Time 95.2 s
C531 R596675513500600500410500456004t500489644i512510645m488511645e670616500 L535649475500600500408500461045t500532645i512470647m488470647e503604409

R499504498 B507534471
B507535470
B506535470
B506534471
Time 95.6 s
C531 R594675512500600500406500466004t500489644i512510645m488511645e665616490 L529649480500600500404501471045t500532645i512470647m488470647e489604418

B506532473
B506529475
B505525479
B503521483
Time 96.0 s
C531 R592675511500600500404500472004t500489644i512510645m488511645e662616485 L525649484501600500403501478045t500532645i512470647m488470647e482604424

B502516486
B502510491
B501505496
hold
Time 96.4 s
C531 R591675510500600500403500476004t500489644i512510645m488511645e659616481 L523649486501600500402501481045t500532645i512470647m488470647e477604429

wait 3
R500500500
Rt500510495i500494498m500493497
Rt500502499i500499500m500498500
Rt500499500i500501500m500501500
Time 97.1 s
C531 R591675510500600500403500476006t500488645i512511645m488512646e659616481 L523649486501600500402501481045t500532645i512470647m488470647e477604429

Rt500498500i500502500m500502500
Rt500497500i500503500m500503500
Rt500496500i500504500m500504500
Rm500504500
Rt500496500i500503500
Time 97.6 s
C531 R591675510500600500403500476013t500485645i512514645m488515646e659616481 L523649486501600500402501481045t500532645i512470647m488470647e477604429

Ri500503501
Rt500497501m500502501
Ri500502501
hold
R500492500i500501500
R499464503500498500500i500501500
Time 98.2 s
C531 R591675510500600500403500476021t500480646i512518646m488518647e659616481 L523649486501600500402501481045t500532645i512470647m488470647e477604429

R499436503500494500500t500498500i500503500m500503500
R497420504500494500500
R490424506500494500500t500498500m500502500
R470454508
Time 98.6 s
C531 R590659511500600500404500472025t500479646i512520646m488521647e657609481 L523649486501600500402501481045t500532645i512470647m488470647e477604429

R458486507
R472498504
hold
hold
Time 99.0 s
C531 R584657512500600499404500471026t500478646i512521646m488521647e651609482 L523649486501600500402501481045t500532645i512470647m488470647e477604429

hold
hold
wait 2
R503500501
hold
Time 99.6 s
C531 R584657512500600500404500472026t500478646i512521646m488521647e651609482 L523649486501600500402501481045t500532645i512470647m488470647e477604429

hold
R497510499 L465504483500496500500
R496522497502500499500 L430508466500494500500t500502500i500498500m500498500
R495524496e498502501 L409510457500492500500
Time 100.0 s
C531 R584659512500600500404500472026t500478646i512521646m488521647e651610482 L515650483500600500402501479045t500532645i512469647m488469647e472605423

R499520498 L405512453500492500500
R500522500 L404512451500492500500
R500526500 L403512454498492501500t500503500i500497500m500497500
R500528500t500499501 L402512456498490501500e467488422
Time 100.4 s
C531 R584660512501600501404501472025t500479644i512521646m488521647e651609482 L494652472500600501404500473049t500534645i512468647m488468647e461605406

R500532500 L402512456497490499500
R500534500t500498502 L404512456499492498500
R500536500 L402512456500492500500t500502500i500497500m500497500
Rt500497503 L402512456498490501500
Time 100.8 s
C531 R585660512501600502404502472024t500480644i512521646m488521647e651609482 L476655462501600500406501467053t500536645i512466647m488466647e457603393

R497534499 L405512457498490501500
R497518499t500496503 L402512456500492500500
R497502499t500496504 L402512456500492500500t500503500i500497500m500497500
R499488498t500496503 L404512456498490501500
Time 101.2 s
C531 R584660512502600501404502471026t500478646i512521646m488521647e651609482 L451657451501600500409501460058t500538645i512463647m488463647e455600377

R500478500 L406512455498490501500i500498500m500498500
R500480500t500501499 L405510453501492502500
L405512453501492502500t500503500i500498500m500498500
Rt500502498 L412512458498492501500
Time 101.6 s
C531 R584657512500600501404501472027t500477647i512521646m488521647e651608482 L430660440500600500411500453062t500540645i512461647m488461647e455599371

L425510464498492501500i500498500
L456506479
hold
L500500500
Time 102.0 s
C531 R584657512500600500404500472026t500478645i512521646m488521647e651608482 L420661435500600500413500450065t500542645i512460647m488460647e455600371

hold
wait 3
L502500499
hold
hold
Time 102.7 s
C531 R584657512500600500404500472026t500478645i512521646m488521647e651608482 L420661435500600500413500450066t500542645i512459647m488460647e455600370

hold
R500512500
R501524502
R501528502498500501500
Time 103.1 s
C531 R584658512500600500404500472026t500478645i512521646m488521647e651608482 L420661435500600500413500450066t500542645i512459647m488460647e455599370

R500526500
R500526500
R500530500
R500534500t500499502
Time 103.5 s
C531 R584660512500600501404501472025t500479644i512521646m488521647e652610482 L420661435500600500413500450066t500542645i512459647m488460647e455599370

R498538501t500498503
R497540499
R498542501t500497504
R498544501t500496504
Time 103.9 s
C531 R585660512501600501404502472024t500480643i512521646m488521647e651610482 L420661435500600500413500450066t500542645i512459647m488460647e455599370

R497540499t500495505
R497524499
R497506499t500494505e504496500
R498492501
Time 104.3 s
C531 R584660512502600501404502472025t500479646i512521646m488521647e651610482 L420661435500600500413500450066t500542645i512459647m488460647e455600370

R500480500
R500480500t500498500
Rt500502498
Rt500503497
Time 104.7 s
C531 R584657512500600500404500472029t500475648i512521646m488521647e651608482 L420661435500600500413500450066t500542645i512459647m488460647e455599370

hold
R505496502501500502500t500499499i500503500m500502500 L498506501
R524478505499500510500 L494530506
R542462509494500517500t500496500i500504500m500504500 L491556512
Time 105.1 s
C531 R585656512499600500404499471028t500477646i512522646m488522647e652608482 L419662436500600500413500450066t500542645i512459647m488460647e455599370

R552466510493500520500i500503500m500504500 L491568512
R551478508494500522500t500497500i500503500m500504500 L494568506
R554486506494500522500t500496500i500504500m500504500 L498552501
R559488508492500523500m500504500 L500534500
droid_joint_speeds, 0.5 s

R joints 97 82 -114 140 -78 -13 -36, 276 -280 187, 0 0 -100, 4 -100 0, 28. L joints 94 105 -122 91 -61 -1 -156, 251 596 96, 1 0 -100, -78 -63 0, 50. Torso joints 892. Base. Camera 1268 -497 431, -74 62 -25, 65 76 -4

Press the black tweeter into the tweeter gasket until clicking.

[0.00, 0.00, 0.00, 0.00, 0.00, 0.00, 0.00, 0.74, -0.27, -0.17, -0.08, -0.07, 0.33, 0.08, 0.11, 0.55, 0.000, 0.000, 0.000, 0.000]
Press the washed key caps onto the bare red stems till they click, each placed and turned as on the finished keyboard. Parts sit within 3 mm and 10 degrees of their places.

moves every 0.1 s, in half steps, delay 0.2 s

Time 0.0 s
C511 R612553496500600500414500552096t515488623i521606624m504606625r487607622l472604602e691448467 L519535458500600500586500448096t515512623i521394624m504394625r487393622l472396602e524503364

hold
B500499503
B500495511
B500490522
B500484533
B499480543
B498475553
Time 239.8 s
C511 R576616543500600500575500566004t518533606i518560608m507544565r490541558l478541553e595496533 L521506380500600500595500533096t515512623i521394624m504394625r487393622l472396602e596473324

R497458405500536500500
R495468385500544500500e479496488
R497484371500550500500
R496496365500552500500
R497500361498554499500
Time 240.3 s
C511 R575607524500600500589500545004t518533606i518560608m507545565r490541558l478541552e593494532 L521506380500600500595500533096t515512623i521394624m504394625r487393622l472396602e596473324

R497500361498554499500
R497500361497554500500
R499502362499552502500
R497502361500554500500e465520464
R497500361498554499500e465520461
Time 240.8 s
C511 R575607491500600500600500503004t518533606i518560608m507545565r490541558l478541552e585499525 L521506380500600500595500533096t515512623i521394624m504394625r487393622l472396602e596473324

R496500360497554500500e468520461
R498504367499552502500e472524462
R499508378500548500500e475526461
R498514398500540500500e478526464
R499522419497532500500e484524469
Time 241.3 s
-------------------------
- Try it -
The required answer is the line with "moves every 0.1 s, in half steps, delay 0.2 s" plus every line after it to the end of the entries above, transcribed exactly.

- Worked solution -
moves every 0.1 s, in half steps, delay 0.2 s

Time 0.0 s
C511 R612553496500600500414500552096t515488623i521606624m504606625r487607622l472604602e691448467 L519535458500600500586500448096t515512623i521394624m504394625r487393622l472396602e524503364

hold
B500499503
B500495511
B500490522
B500484533
B499480543
B498475553
Time 239.8 s
C511 R576616543500600500575500566004t518533606i518560608m507544565r490541558l478541553e595496533 L521506380500600500595500533096t515512623i521394624m504394625r487393622l472396602e596473324

R497458405500536500500
R495468385500544500500e479496488
R497484371500550500500
R496496365500552500500
R497500361498554499500
Time 240.3 s
C511 R575607524500600500589500545004t518533606i518560608m507545565r490541558l478541552e593494532 L521506380500600500595500533096t515512623i521394624m504394625r487393622l472396602e596473324

R497500361498554499500
R497500361497554500500
R499502362499552502500
R497502361500554500500e465520464
R497500361498554499500e465520461
Time 240.8 s
C511 R575607491500600500600500503004t518533606i518560608m507545565r490541558l478541552e585499525 L521506380500600500595500533096t515512623i521394624m504394625r487393622l472396602e596473324

R496500360497554500500e468520461
R498504367499552502500e472524462
R499508378500548500500e475526461
R498514398500540500500e478526464
R499522419497532500500e484524469
Time 241.3 s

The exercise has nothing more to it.